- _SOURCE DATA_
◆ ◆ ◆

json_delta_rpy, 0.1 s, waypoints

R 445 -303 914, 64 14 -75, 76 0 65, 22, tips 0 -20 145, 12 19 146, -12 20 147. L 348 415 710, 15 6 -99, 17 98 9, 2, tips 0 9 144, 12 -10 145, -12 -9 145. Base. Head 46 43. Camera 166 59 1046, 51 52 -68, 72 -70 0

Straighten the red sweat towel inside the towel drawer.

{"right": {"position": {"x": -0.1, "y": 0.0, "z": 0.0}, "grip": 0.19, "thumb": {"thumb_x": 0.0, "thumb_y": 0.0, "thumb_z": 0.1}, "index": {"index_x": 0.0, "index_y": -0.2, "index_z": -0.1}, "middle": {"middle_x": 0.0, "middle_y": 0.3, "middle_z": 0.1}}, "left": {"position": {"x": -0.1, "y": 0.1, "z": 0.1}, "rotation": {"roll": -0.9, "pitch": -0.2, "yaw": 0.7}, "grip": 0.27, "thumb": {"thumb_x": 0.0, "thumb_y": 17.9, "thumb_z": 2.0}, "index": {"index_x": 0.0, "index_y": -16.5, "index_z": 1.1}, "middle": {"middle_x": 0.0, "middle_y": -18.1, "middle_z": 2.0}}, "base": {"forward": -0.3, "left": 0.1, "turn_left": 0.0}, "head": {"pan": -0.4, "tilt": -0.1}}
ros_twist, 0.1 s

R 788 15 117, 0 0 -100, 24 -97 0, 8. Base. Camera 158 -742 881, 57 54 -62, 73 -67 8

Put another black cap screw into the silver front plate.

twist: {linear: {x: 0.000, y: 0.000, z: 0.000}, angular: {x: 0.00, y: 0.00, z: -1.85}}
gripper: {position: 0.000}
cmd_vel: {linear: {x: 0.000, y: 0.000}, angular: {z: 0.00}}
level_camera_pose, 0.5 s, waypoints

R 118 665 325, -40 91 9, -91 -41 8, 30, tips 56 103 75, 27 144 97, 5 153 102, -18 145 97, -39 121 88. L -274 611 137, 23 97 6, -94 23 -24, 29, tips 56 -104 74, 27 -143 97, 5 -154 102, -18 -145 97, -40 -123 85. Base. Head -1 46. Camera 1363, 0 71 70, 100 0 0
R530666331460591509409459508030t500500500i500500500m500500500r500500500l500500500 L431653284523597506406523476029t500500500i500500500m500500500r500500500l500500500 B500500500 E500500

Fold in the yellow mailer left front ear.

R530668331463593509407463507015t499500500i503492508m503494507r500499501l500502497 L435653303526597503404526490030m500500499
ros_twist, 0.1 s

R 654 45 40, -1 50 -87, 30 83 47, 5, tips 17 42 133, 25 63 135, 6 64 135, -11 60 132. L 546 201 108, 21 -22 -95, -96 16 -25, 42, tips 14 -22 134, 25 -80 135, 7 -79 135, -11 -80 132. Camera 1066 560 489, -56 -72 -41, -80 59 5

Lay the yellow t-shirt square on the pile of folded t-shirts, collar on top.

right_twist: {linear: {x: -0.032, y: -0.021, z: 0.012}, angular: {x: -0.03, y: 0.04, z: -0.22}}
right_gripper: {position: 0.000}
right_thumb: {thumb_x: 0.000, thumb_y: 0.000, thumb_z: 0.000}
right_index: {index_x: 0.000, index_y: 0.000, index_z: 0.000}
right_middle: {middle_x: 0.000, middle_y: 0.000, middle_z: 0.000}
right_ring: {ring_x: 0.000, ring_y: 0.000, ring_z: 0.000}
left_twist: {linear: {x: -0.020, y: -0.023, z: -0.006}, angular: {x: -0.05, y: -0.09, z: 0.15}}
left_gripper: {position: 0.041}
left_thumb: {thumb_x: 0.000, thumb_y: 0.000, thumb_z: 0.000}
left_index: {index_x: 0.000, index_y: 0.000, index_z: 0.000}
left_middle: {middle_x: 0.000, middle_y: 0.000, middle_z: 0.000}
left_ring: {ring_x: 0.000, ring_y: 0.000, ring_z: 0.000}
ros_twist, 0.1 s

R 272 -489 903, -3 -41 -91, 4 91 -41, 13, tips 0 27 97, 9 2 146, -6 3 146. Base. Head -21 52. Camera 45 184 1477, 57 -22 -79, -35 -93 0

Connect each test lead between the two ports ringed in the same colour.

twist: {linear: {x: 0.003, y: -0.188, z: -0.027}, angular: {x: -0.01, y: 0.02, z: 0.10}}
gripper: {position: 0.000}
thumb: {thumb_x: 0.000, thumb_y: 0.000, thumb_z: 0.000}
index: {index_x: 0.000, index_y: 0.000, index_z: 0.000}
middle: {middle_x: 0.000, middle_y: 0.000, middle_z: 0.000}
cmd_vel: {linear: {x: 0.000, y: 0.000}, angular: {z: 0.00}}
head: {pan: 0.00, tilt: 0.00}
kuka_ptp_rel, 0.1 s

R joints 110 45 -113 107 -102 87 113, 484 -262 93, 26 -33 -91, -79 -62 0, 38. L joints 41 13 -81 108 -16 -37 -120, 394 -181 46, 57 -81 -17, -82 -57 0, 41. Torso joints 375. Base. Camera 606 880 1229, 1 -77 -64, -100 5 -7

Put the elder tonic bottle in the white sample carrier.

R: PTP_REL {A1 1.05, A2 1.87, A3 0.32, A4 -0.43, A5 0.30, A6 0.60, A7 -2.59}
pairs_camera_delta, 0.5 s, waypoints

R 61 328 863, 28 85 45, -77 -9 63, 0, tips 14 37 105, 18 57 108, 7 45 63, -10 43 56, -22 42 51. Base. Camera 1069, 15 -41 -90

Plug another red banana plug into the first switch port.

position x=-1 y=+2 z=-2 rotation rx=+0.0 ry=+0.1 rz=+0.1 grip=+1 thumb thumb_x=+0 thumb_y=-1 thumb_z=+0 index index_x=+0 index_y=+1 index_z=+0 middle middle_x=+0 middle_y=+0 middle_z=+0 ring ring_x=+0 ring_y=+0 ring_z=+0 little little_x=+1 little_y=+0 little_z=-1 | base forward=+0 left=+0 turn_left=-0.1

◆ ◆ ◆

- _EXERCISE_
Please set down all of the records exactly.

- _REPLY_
json_delta_rpy, 0.1 s, waypoints

R 445 -303 914, 64 14 -75, 76 0 65, 22, tips 0 -20 145, 12 19 146, -12 20 147. L 348 415 710, 15 6 -99, 17 98 9, 2, tips 0 9 144, 12 -10 145, -12 -9 145. Base. Head 46 43. Camera 166 59 1046, 51 52 -68, 72 -70 0

Straighten the red sweat towel inside the towel drawer.

{"right": {"position": {"x": -0.1, "y": 0.0, "z": 0.0}, "grip": 0.19, "thumb": {"thumb_x": 0.0, "thumb_y": 0.0, "thumb_z": 0.1}, "index": {"index_x": 0.0, "index_y": -0.2, "index_z": -0.1}, "middle": {"middle_x": 0.0, "middle_y": 0.3, "middle_z": 0.1}}, "left": {"position": {"x": -0.1, "y": 0.1, "z": 0.1}, "rotation": {"roll": -0.9, "pitch": -0.2, "yaw": 0.7}, "grip": 0.27, "thumb": {"thumb_x": 0.0, "thumb_y": 17.9, "thumb_z": 2.0}, "index": {"index_x": 0.0, "index_y": -16.5, "index_z": 1.1}, "middle": {"middle_x": 0.0, "middle_y": -18.1, "middle_z": 2.0}}, "base": {"forward": -0.3, "left": 0.1, "turn_left": 0.0}, "head": {"pan": -0.4, "tilt": -0.1}}
ros_twist, 0.1 s

R 788 15 117, 0 0 -100, 24 -97 0, 8. Base. Camera 158 -742 881, 57 54 -62, 73 -67 8

Put another black cap screw into the silver front plate.

twist: {linear: {x: 0.000, y: 0.000, z: 0.000}, angular: {x: 0.00, y: 0.00, z: -1.85}}
gripper: {position: 0.000}
cmd_vel: {linear: {x: 0.000, y: 0.000}, angular: {z: 0.00}}
level_camera_pose, 0.5 s, waypoints

R 118 665 325, -40 91 9, -91 -41 8, 30, tips 56 103 75, 27 144 97, 5 153 102, -18 145 97, -39 121 88. L -274 611 137, 23 97 6, -94 23 -24, 29, tips 56 -104 74, 27 -143 97, 5 -154 102, -18 -145 97, -40 -123 85. Base. Head -1 46. Camera 1363, 0 71 70, 100 0 0
R530666331460591509409459508030t500500500i500500500m500500500r500500500l500500500 L431653284523597506406523476029t500500500i500500500m500500500r500500500l500500500 B500500500 E500500

Fold in the yellow mailer left front ear.

R530668331463593509407463507015t499500500i503492508m503494507r500499501l500502497 L435653303526597503404526490030m500500499
ros_twist, 0.1 s

R 654 45 40, -1 50 -87, 30 83 47, 5, tips 17 42 133, 25 63 135, 6 64 135, -11 60 132. L 546 201 108, 21 -22 -95, -96 16 -25, 42, tips 14 -22 134, 25 -80 135, 7 -79 135, -11 -80 132. Camera 1066 560 489, -56 -72 -41, -80 59 5

Lay the yellow t-shirt square on the pile of folded t-shirts, collar on top.

right_twist: {linear: {x: -0.032, y: -0.021, z: 0.012}, angular: {x: -0.03, y: 0.04, z: -0.22}}
right_gripper: {position: 0.000}
right_thumb: {thumb_x: 0.000, thumb_y: 0.000, thumb_z: 0.000}
right_index: {index_x: 0.000, index_y: 0.000, index_z: 0.000}
right_middle: {middle_x: 0.000, middle_y: 0.000, middle_z: 0.000}
right_ring: {ring_x: 0.000, ring_y: 0.000, ring_z: 0.000}
left_twist: {linear: {x: -0.020, y: -0.023, z: -0.006}, angular: {x: -0.05, y: -0.09, z: 0.15}}
left_gripper: {position: 0.041}
left_thumb: {thumb_x: 0.000, thumb_y: 0.000, thumb_z: 0.000}
left_index: {index_x: 0.000, index_y: 0.000, index_z: 0.000}
left_middle: {middle_x: 0.000, middle_y: 0.000, middle_z: 0.000}
left_ring: {ring_x: 0.000, ring_y: 0.000, ring_z: 0.000}
ros_twist, 0.1 s

R 272 -489 903, -3 -41 -91, 4 91 -41, 13, tips 0 27 97, 9 2 146, -6 3 146. Base. Head -21 52. Camera 45 184 1477, 57 -22 -79, -35 -93 0

Connect each test lead between the two ports ringed in the same colour.

twist: {linear: {x: 0.003, y: -0.188, z: -0.027}, angular: {x: -0.01, y: 0.02, z: 0.10}}
gripper: {position: 0.000}
thumb: {thumb_x: 0.000, thumb_y: 0.000, thumb_z: 0.000}
index: {index_x: 0.000, index_y: 0.000, index_z: 0.000}
middle: {middle_x: 0.000, middle_y: 0.000, middle_z: 0.000}
cmd_vel: {linear: {x: 0.000, y: 0.000}, angular: {z: 0.00}}
head: {pan: 0.00, tilt: 0.00}
kuka_ptp_rel, 0.1 s

R joints 110 45 -113 107 -102 87 113, 484 -262 93, 26 -33 -91, -79 -62 0, 38. L joints 41 13 -81 108 -16 -37 -120, 394 -181 46, 57 -81 -17, -82 -57 0, 41. Torso joints 375. Base. Camera 606 880 1229, 1 -77 -64, -100 5 -7

Put the elder tonic bottle in the white sample carrier.

R: PTP_REL {A1 1.05, A2 1.87, A3 0.32, A4 -0.43, A5 0.30, A6 0.60, A7 -2.59}
pairs_camera_delta, 0.5 s, waypoints

R 61 328 863, 28 85 45, -77 -9 63, 0, tips 14 37 105, 18 57 108, 7 45 63, -10 43 56, -22 42 51. Base. Camera 1069, 15 -41 -90

Plug another red banana plug into the first switch port.

position x=-1 y=+2 z=-2 rotation rx=+0.0 ry=+0.1 rz=+0.1 grip=+1 thumb thumb_x=+0 thumb_y=-1 thumb_z=+0 index index_x=+0 index_y=+1 index_z=+0 middle middle_x=+0 middle_y=+0 middle_z=+0 ring ring_x=+0 ring_y=+0 ring_z=+0 little little_x=+1 little_y=+0 little_z=-1 | base forward=+0 left=+0 turn_left=-0.1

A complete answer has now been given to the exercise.